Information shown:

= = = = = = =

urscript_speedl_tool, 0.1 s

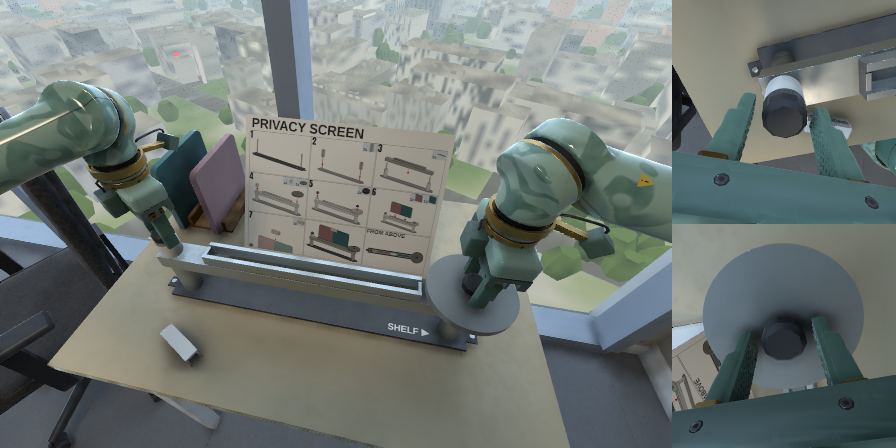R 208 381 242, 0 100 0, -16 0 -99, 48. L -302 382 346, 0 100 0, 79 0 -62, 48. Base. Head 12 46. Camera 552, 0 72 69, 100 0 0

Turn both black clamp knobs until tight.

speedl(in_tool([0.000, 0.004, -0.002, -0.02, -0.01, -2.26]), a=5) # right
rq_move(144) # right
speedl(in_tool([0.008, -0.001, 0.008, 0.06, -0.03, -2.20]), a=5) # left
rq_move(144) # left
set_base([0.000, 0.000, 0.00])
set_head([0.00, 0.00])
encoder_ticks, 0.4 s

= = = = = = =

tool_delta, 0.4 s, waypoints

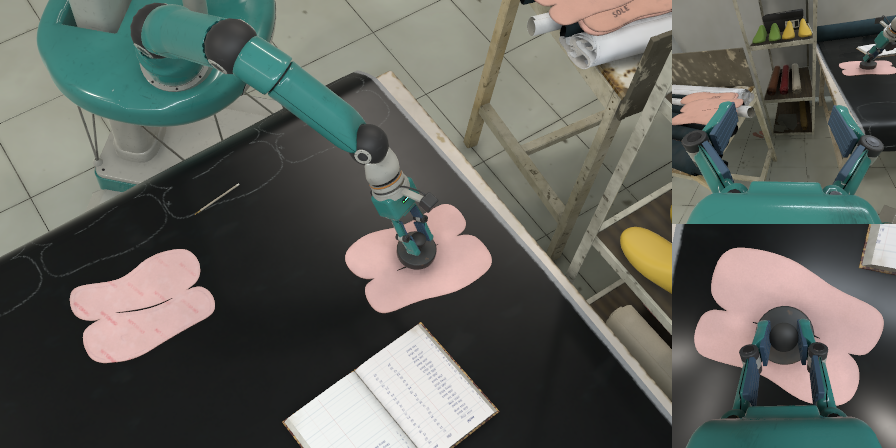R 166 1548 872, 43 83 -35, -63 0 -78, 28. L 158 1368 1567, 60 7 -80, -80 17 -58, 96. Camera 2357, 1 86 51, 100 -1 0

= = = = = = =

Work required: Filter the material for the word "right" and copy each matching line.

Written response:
speedl(in_tool([0.000, 0.004, -0.002, -0.02, -0.01, -2.26]), a=5) # right
rq_move(144) # right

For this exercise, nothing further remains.